There's more: According to a wide-ranging review of the published literature, highly educated people are more likely to have had extra-marital sex (those with graduate degrees are 1.75 more likely to have cheated than those with high school diplomas.) Additionally, individuals who earn more than $30,000 a year are more likely to cheat.

And if the cheating leads to divorce, you're really in trouble. Divorce has been positively correlated with higher rates of alcoholism, clinical depression and suicide. Other studies have associated divorce with increased rates of cancer, stroke, and sexually-transmitted disease. Plus divorce is financially devastating. According to one recent study on "Marriage and Divorce's Impact on Wealth," published in The Journal of Sociology, divorced people see their overall net worth drop an average of 77%.

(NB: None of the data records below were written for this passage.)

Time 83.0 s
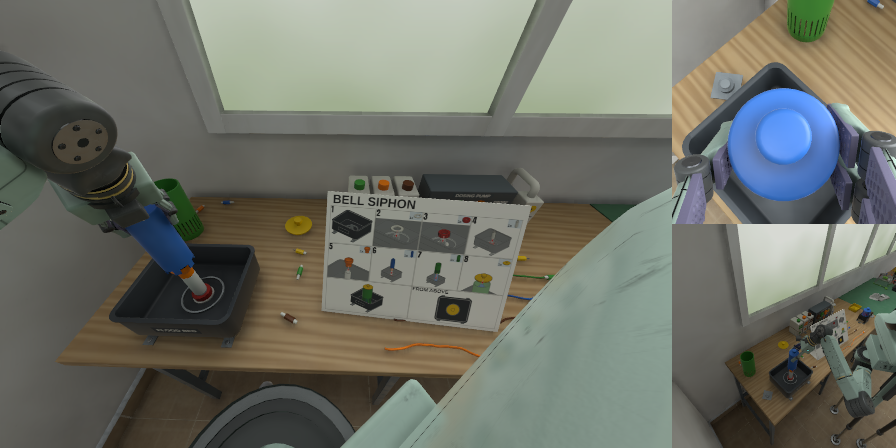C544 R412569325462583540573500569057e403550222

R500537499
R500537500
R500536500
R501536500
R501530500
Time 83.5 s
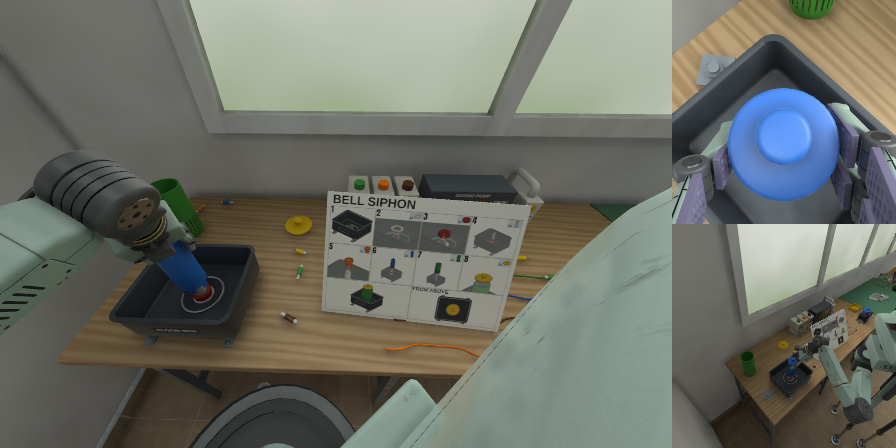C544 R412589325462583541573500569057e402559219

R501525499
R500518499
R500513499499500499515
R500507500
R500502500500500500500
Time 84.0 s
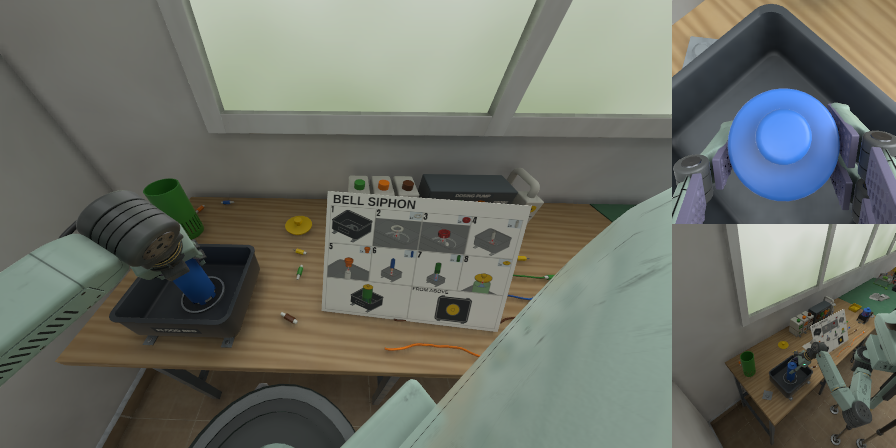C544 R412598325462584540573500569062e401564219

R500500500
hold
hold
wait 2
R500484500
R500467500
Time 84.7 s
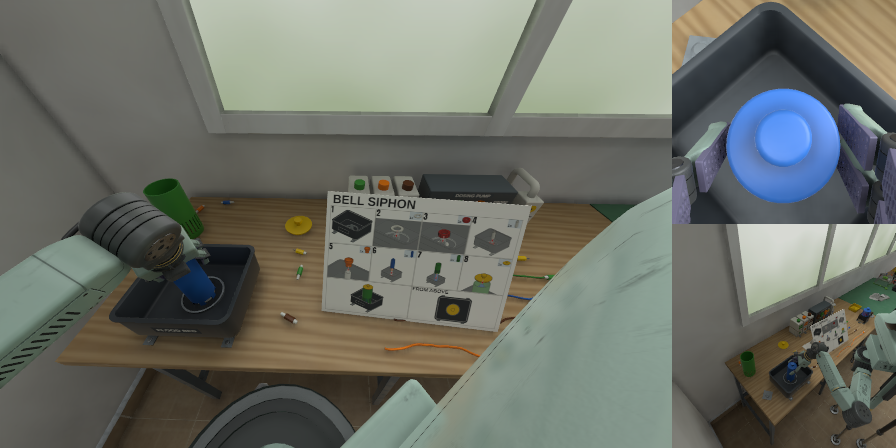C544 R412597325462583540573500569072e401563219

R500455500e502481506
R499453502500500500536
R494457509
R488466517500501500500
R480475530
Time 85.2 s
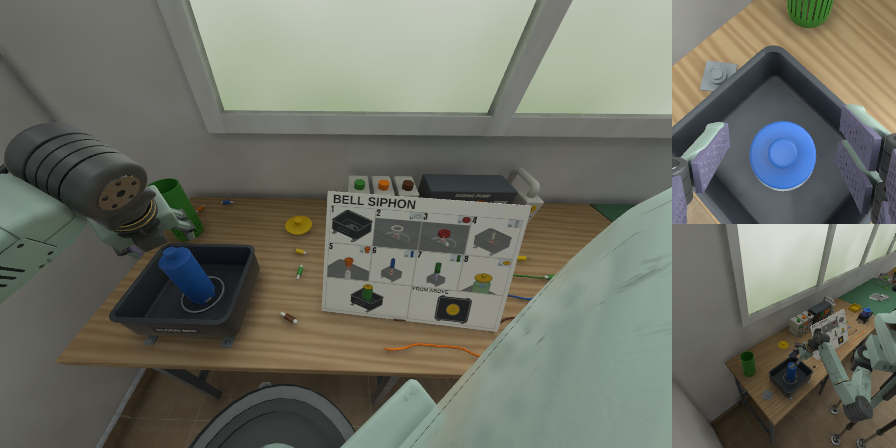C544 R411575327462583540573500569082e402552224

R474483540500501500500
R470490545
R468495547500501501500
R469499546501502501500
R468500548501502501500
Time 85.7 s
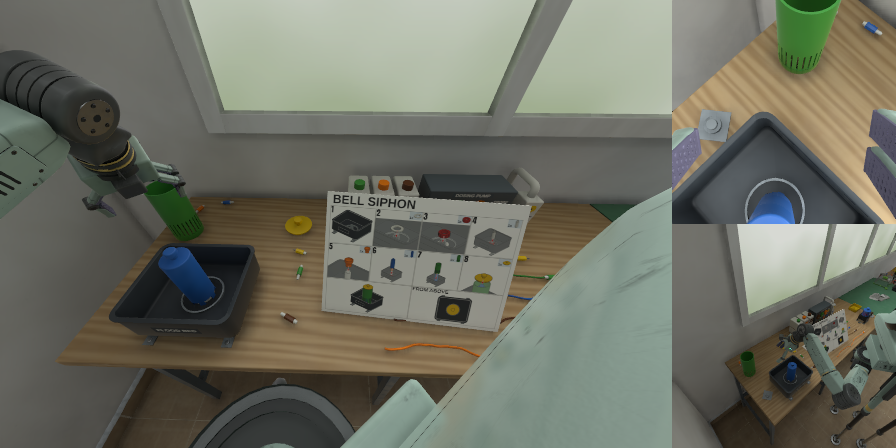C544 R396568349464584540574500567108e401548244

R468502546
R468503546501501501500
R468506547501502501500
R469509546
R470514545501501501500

So why not just stay single? Because, academically speaking, a solid marriage has a host of benefits beyond just individual "happiness." There are broader social and health implications as well. According to a 2004 paper entitled "What Do Social Scientists Know About the Benefits of Marriage?" marriage is positively associated with "better outcomes for children under most circumstances," higher earnings for adult men, and "being married and being in a satisfying marriage are positively associated with health and negatively associated with mortality." In other words, a good marriage is associated with a higher income, a longer, healthier life and better-adjusted kids.

A word of caution, though: As with any social scientific study, it's important not to confuse correlation with causation. In other words, just because married folks are healthier than single people, it doesn't mean that marriage is causing the health gains. It could just be that healthier people are more likely to be married.